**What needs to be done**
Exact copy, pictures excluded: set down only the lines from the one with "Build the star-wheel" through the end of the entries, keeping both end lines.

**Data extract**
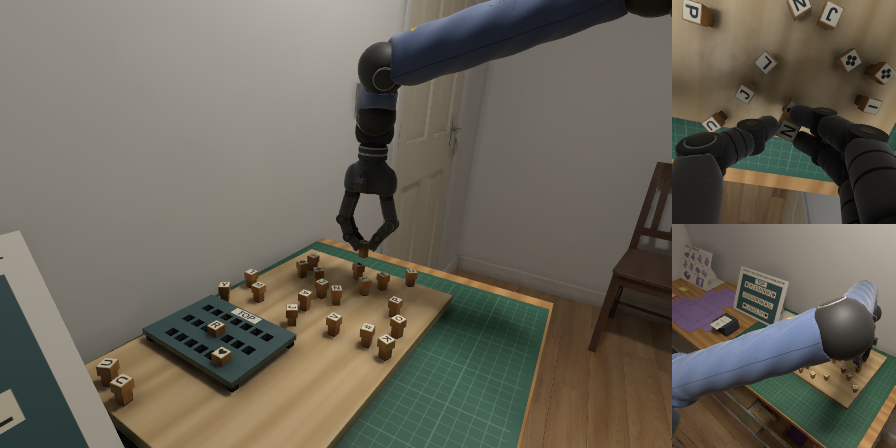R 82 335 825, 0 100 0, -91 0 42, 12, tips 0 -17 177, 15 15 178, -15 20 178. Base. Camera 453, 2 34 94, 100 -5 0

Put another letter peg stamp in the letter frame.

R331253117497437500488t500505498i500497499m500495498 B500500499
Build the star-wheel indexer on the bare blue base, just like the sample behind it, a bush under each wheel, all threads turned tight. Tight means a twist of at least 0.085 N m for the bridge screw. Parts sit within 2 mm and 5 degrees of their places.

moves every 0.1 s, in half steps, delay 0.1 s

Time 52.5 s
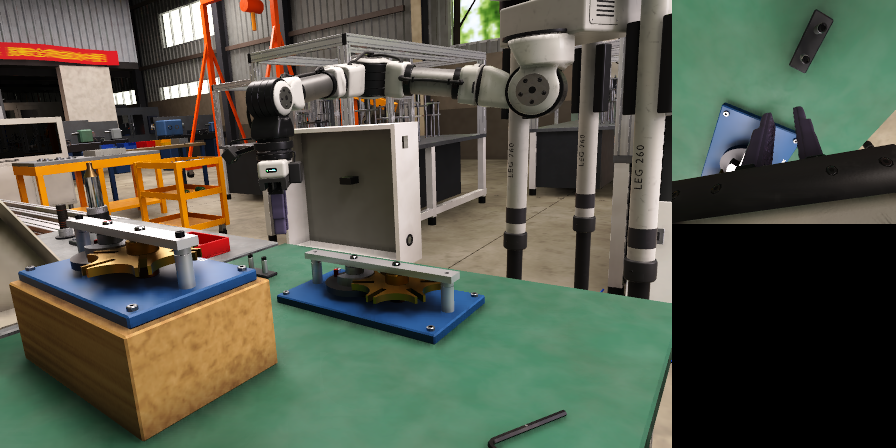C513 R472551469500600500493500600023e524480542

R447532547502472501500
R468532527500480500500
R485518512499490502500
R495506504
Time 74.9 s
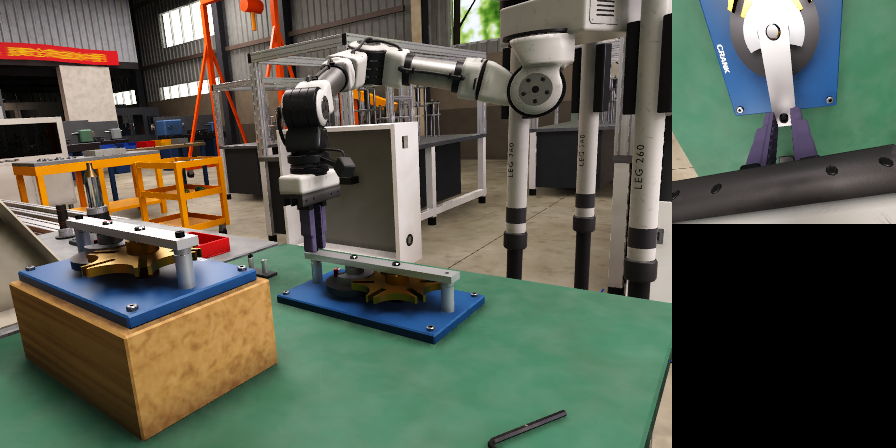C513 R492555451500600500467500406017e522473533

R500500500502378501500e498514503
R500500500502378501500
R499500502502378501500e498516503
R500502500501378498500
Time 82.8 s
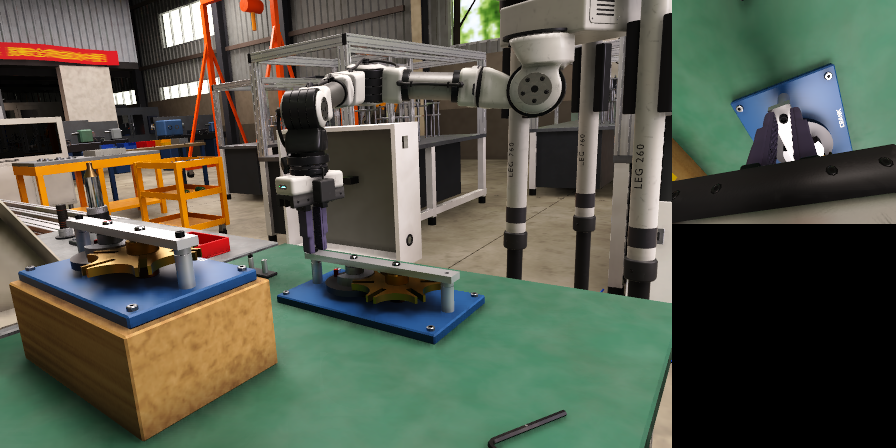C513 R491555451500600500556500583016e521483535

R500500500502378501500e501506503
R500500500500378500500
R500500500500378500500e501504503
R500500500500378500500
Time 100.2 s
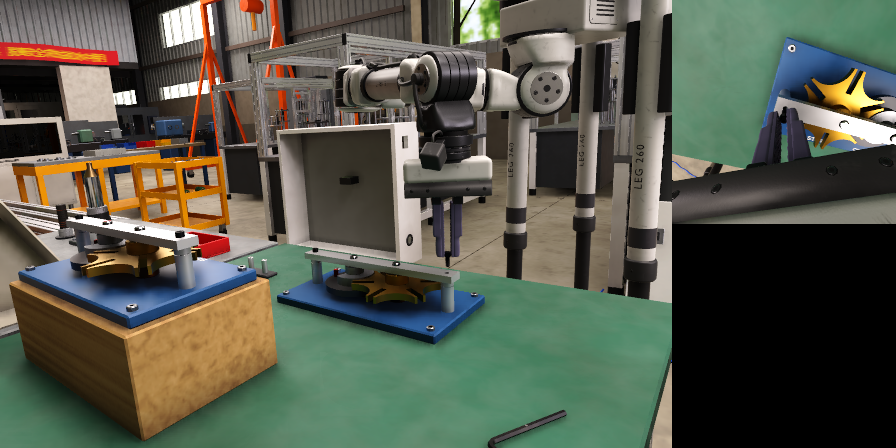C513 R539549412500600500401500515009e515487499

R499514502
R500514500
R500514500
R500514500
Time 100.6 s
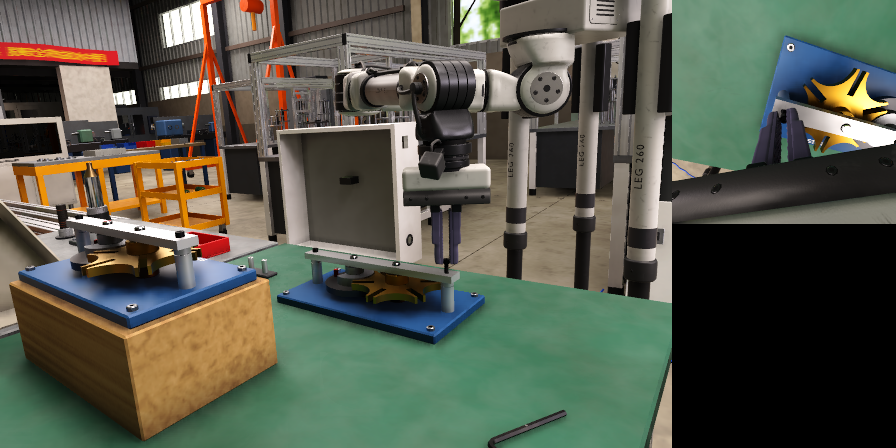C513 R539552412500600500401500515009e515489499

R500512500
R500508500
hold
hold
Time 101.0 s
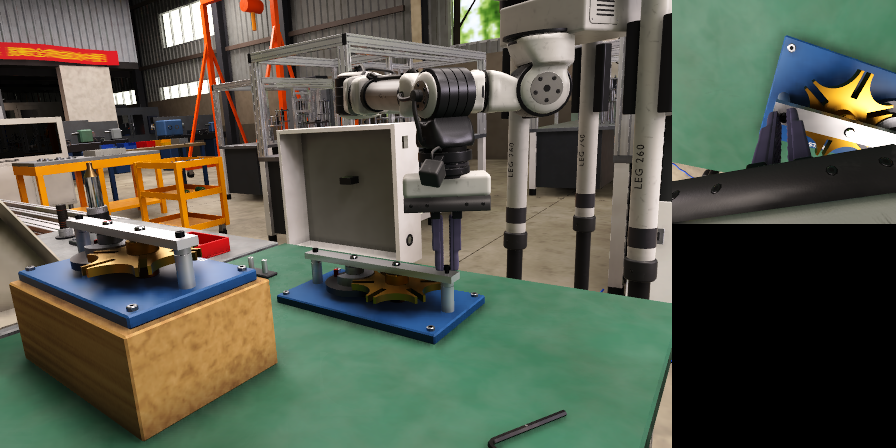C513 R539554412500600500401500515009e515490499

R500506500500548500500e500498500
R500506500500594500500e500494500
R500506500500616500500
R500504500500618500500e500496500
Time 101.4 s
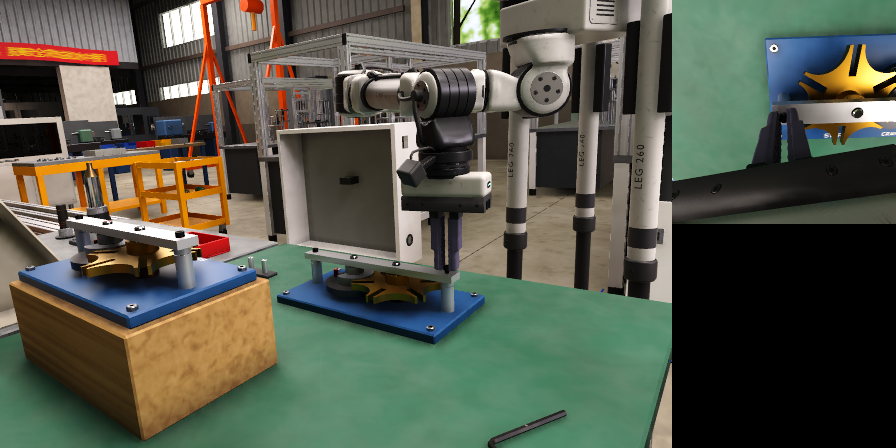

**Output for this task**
Build the star-wheel indexer on the bare blue base, just like the sample behind it, a bush under each wheel, all threads turned tight. Tight means a twist of at least 0.085 N m for the bridge screw. Parts sit within 2 mm and 5 degrees of their places.

moves every 0.1 s, in half steps, delay 0.1 s

Time 52.5 s
C513 R472551469500600500493500600023e524480542

R447532547502472501500
R468532527500480500500
R485518512499490502500
R495506504
Time 74.9 s
C513 R492555451500600500467500406017e522473533

R500500500502378501500e498514503
R500500500502378501500
R499500502502378501500e498516503
R500502500501378498500
Time 82.8 s
C513 R491555451500600500556500583016e521483535

R500500500502378501500e501506503
R500500500500378500500
R500500500500378500500e501504503
R500500500500378500500
Time 100.2 s
C513 R539549412500600500401500515009e515487499

R499514502
R500514500
R500514500
R500514500
Time 100.6 s
C513 R539552412500600500401500515009e515489499

R500512500
R500508500
hold
hold
Time 101.0 s
C513 R539554412500600500401500515009e515490499

R500506500500548500500e500498500
R500506500500594500500e500494500
R500506500500616500500
R500504500500618500500e500496500
Time 101.4 s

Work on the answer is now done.